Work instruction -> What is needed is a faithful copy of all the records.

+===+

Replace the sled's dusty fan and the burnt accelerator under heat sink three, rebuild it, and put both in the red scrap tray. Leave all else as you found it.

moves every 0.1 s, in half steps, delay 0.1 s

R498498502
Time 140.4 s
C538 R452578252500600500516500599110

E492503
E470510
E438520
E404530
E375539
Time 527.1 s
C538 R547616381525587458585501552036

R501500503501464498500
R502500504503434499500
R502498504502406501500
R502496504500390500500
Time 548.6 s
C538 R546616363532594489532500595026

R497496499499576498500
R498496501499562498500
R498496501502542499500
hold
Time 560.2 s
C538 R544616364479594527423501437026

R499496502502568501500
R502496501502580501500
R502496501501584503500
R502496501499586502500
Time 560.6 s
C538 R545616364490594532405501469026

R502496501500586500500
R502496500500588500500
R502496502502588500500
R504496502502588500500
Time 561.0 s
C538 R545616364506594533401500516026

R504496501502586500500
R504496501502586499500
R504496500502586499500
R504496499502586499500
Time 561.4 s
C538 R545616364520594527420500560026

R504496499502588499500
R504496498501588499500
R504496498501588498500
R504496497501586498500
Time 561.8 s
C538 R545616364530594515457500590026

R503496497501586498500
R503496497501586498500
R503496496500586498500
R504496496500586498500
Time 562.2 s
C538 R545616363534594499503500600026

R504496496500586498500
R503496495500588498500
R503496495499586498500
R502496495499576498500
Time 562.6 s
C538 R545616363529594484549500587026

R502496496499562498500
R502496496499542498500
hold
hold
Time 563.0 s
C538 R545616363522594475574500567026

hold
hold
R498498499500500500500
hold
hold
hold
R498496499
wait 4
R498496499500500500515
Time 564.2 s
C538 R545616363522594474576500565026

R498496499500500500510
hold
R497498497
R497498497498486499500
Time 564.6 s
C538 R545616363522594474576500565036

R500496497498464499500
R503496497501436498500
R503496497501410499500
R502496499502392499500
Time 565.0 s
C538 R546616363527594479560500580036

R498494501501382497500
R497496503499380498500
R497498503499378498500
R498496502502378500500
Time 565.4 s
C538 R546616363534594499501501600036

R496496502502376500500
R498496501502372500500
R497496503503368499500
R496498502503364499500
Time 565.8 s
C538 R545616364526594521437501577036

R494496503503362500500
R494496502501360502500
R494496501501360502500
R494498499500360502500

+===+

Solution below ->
Replace the sled's dusty fan and the burnt accelerator under heat sink three, rebuild it, and put both in the red scrap tray. Leave all else as you found it.

moves every 0.1 s, in half steps, delay 0.1 s

R498498502
Time 140.4 s
C538 R452578252500600500516500599110

E492503
E470510
E438520
E404530
E375539
Time 527.1 s
C538 R547616381525587458585501552036

R501500503501464498500
R502500504503434499500
R502498504502406501500
R502496504500390500500
Time 548.6 s
C538 R546616363532594489532500595026

R497496499499576498500
R498496501499562498500
R498496501502542499500
hold
Time 560.2 s
C538 R544616364479594527423501437026

R499496502502568501500
R502496501502580501500
R502496501501584503500
R502496501499586502500
Time 560.6 s
C538 R545616364490594532405501469026

R502496501500586500500
R502496500500588500500
R502496502502588500500
R504496502502588500500
Time 561.0 s
C538 R545616364506594533401500516026

R504496501502586500500
R504496501502586499500
R504496500502586499500
R504496499502586499500
Time 561.4 s
C538 R545616364520594527420500560026

R504496499502588499500
R504496498501588499500
R504496498501588498500
R504496497501586498500
Time 561.8 s
C538 R545616364530594515457500590026

R503496497501586498500
R503496497501586498500
R503496496500586498500
R504496496500586498500
Time 562.2 s
C538 R545616363534594499503500600026

R504496496500586498500
R503496495500588498500
R503496495499586498500
R502496495499576498500
Time 562.6 s
C538 R545616363529594484549500587026

R502496496499562498500
R502496496499542498500
hold
hold
Time 563.0 s
C538 R545616363522594475574500567026

hold
hold
R498498499500500500500
hold
hold
hold
R498496499
wait 4
R498496499500500500515
Time 564.2 s
C538 R545616363522594474576500565026

R498496499500500500510
hold
R497498497
R497498497498486499500
Time 564.6 s
C538 R545616363522594474576500565036

R500496497498464499500
R503496497501436498500
R503496497501410499500
R502496499502392499500
Time 565.0 s
C538 R546616363527594479560500580036

R498494501501382497500
R497496503499380498500
R497498503499378498500
R498496502502378500500
Time 565.4 s
C538 R546616363534594499501501600036

R496496502502376500500
R498496501502372500500
R497496503503368499500
R496498502503364499500
Time 565.8 s
C538 R545616364526594521437501577036

R494496503503362500500
R494496502501360502500
R494496501501360502500
R494498499500360502500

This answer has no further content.